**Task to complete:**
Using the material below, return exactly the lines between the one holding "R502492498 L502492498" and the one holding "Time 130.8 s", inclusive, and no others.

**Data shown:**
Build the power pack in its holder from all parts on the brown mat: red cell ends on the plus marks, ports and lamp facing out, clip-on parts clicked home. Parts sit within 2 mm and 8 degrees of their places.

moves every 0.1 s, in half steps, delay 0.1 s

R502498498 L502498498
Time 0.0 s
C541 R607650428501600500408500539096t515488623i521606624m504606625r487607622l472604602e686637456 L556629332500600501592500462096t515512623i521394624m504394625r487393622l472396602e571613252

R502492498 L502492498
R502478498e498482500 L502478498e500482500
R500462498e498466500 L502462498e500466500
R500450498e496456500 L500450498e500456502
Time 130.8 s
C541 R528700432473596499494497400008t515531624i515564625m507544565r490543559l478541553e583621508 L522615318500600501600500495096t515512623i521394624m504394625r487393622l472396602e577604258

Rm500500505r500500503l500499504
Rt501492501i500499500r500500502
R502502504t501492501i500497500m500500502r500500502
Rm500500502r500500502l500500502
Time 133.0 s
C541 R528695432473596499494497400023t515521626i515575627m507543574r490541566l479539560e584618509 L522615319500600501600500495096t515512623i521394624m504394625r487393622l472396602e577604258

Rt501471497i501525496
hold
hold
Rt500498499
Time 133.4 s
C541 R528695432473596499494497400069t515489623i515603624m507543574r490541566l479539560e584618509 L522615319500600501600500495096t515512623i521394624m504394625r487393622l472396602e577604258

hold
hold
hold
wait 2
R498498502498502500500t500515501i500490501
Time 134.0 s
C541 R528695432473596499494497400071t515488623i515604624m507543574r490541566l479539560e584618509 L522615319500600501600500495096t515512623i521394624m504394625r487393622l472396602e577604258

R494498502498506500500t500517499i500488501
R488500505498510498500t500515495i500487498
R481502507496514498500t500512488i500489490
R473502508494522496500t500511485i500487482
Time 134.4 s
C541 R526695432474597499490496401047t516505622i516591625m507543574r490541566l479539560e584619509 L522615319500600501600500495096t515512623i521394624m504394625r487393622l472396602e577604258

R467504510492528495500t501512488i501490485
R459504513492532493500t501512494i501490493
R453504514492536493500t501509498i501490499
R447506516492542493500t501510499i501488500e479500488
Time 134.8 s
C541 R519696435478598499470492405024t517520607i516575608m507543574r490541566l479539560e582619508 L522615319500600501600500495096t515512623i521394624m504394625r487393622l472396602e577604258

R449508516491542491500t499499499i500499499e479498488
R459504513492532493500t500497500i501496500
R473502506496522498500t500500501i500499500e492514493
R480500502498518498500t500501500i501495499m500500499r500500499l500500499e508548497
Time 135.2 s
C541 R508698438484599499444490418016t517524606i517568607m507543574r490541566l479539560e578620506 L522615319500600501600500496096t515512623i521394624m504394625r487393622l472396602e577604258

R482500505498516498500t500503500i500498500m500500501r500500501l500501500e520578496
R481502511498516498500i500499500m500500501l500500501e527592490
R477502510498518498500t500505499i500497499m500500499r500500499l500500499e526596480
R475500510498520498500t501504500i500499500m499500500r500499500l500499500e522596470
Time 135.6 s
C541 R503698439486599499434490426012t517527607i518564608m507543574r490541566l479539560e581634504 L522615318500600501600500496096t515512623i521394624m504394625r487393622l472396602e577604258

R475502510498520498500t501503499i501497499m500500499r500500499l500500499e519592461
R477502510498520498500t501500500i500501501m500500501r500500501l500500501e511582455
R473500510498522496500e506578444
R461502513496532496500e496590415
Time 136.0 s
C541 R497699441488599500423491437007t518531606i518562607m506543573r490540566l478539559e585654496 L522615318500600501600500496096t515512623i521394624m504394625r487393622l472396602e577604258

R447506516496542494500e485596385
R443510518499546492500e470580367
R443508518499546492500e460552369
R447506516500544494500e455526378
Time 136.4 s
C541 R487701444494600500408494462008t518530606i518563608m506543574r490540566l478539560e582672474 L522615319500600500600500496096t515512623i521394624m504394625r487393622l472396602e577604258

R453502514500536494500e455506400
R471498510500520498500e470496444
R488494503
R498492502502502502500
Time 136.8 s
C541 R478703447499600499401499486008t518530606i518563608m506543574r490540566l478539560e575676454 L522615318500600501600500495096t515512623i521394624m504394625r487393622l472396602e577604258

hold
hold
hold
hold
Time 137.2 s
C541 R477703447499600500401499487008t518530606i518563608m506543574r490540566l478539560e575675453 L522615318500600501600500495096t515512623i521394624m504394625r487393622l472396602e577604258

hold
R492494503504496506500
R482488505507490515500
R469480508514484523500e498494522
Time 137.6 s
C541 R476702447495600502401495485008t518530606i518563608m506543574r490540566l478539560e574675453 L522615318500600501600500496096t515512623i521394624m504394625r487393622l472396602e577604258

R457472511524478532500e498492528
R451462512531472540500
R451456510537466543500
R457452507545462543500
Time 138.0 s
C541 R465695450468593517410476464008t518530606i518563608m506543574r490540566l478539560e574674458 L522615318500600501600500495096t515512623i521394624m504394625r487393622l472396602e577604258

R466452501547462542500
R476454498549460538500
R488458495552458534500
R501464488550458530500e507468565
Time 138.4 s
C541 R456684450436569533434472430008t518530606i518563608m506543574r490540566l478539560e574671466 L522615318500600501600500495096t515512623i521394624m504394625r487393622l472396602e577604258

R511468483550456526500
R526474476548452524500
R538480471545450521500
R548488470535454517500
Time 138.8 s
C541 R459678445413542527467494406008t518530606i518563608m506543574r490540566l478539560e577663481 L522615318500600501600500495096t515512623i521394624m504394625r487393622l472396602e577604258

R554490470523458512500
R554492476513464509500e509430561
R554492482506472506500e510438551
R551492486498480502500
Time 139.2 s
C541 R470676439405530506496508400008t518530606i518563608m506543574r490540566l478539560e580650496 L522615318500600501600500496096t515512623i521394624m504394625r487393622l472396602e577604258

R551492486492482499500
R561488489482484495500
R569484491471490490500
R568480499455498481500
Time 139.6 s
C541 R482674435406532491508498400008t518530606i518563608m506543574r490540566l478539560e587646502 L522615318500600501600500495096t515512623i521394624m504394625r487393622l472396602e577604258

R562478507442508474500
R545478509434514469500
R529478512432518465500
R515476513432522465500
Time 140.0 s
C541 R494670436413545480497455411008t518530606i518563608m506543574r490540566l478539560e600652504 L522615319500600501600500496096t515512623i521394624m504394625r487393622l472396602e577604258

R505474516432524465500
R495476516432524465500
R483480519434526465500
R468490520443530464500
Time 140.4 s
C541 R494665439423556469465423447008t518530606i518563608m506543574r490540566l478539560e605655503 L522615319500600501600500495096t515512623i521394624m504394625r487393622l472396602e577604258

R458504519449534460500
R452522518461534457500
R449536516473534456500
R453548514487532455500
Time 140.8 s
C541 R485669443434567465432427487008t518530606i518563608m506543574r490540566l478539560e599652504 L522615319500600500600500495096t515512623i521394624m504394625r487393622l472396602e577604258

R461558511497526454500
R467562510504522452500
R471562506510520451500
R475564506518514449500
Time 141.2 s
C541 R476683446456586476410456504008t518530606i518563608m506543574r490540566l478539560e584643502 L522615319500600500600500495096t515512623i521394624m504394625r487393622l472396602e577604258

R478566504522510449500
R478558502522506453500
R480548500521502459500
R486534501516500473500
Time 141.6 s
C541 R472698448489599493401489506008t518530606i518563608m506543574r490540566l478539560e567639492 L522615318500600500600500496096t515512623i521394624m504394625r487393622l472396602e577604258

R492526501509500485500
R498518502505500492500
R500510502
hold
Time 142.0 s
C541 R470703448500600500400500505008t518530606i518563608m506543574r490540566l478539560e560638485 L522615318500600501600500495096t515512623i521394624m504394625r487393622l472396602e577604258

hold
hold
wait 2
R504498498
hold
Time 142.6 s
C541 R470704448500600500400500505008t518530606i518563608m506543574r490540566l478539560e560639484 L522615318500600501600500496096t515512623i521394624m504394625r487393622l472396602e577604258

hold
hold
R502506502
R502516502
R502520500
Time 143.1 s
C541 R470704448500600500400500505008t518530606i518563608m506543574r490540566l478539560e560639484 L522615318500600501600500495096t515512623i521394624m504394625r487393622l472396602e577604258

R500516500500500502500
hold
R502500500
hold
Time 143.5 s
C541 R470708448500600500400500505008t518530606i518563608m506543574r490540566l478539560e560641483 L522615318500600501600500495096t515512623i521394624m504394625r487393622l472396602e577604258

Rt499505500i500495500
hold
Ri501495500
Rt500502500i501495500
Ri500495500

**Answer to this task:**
R502492498 L502492498
R502478498e498482500 L502478498e500482500
R500462498e498466500 L502462498e500466500
R500450498e496456500 L500450498e500456502
Time 130.8 s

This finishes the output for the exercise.